Chancellor of the Exchequer George Osborne,... Read More
China will allow the yuan to be exchanged directly for British pounds
from tomorrow in Shanghai as the world’s second-largest economy promotes
the use of its currency in global trade and finance.
“This is an important step in strengthening
bilateral economic and trade connections between China and the United
Kingdom,” the People’s Bank of China said in a statement on its website.
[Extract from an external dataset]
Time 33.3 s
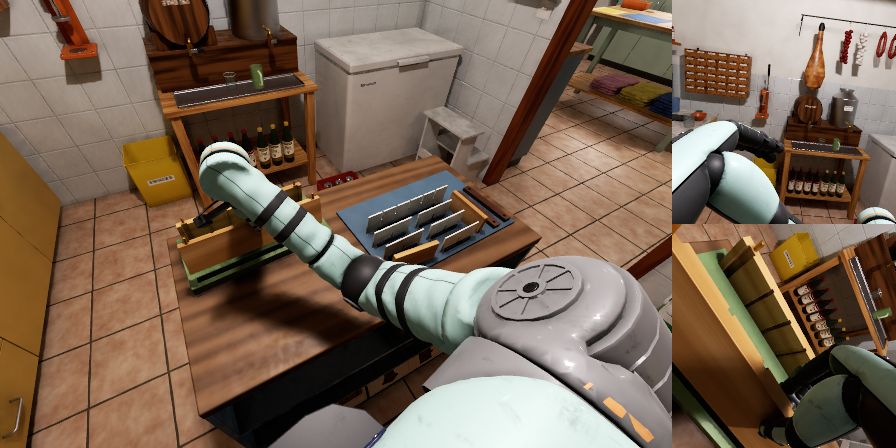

The move will help lower foreign-exchange transaction costs between the two
nations, it added.
The pound will become the fifth major currency to
trade directly against the yuan in Shanghai, joining the Australian and New
Zealand dollars, the Japanese yen and the U.S. dollar. China’s currency ranked seventh for global
payments in April, according to the Society for Worldwide Interbank
Financial Telecommunications, and the U.K. trailed both Hong Kong and Singapore in handling these
transactions. Plans were announced in October to make the Singapore dollar
convertible into yuan.
“Having the direct quote for pound-yuan trading
improves transparency for the end user and helps lay the foundation for the
use of the yuan as a new global currency,” Beng Hong Lee, the
Shanghai-based head of markets for China at Deutsche Bank AG, said in an
e-mail today. “We expect that the introduction of yuan clearing in London
will have a significant accelerating effect on the use of the yuan in
London.”
Photographer: Stefan Rousseau/AFP/Getty Images
British Prime Minister David Cameron, right, and
Chinese Premier Li Keqiang leave... Read More
Trade Goal
Chinese Premier Li Keqiang is visiting the U.K. and yesterday outlined
a goal of expanding commerce between the two countries to $100 billion by
the end of next year. Trade deals valued at 14 billion pounds ($24 billion)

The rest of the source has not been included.